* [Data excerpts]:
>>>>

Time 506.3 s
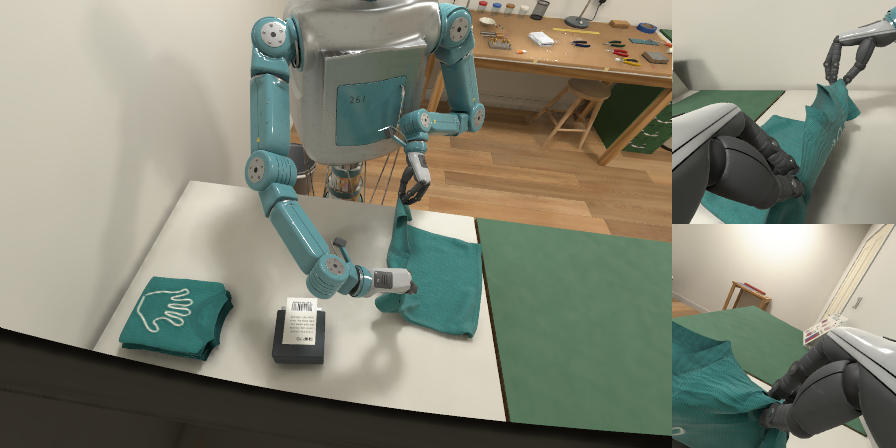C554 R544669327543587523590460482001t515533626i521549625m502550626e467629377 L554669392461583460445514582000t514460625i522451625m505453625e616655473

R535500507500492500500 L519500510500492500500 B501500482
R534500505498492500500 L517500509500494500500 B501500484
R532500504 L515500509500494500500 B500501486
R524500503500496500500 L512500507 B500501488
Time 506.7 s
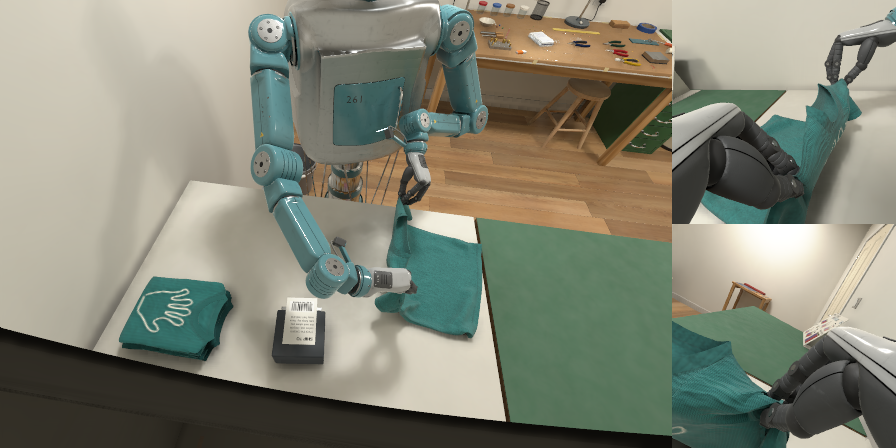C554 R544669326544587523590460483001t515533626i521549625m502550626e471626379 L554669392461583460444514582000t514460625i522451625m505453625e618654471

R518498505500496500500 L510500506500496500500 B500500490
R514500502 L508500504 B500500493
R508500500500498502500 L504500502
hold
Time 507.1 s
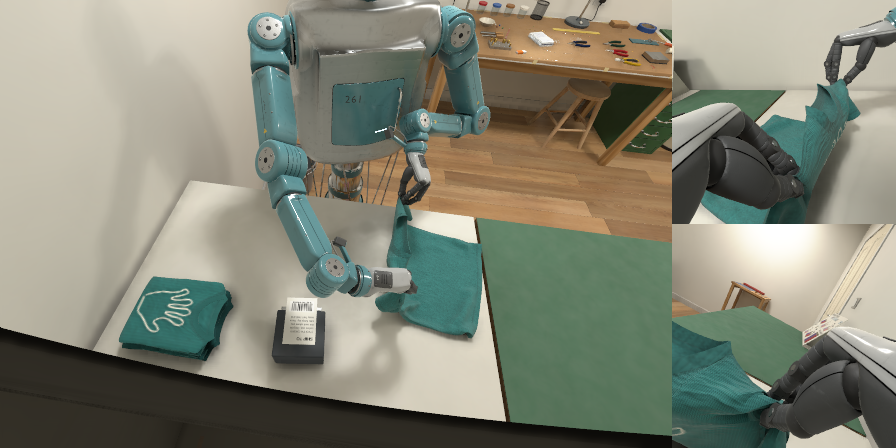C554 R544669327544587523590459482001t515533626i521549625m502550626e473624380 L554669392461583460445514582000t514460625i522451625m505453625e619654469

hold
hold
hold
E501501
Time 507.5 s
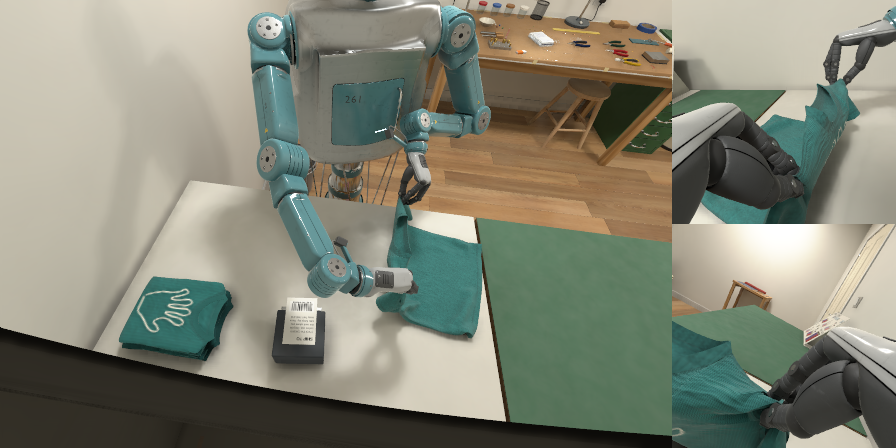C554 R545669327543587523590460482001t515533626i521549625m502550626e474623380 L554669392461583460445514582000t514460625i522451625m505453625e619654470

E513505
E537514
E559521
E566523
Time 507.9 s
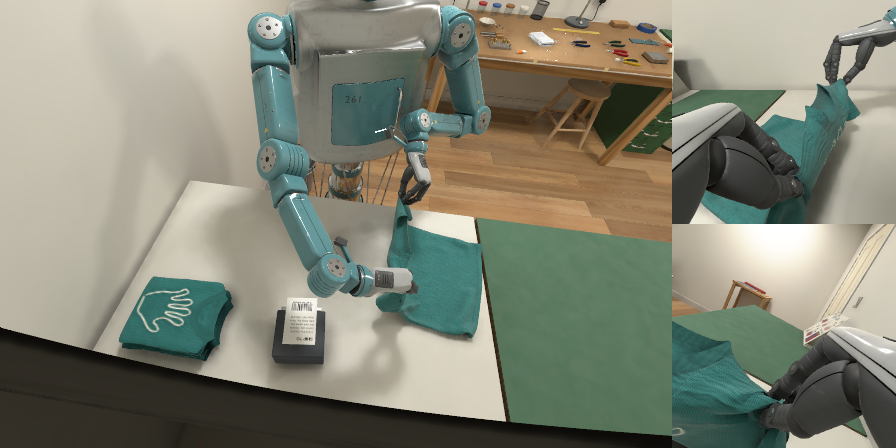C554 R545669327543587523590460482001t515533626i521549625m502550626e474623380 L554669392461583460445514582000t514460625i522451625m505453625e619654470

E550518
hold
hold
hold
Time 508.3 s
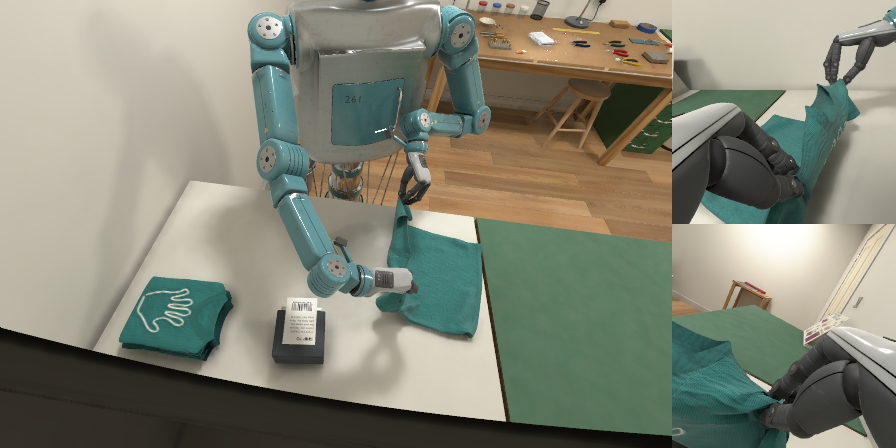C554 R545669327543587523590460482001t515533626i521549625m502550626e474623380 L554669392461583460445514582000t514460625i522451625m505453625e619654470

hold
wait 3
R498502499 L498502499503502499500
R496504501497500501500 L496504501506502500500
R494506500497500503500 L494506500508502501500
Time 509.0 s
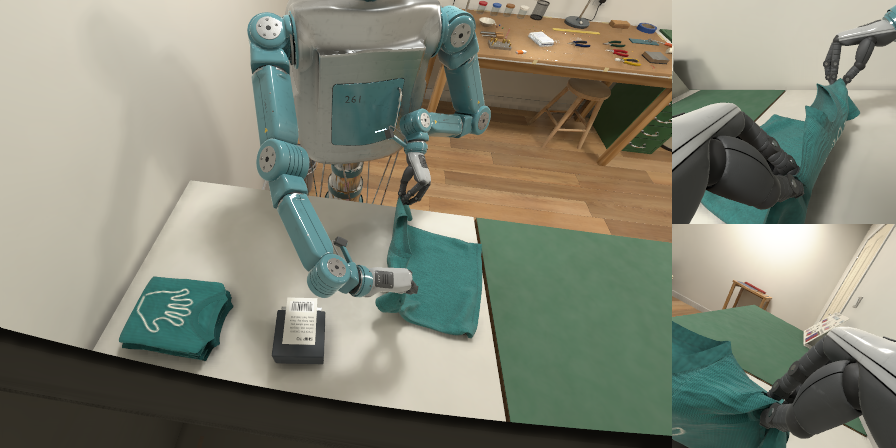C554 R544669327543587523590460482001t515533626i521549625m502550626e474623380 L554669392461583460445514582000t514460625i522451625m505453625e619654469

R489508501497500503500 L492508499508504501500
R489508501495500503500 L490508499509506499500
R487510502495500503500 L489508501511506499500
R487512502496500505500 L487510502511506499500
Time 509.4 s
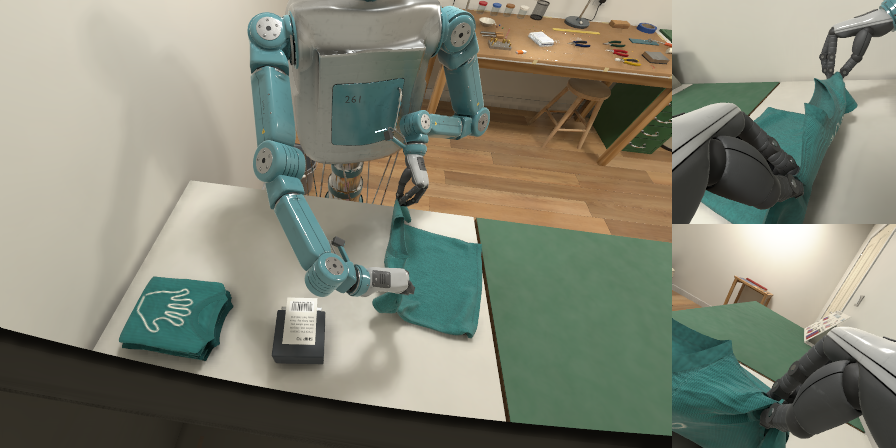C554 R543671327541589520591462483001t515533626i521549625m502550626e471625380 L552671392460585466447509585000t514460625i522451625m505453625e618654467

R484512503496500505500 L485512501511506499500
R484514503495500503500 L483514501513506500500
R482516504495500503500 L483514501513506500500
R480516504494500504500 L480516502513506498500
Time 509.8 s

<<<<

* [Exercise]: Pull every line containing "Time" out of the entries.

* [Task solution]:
Time 506.3 s
Time 506.7 s
Time 507.1 s
Time 507.5 s
Time 507.9 s
Time 508.3 s
Time 509.0 s
Time 509.4 s
Time 509.8 s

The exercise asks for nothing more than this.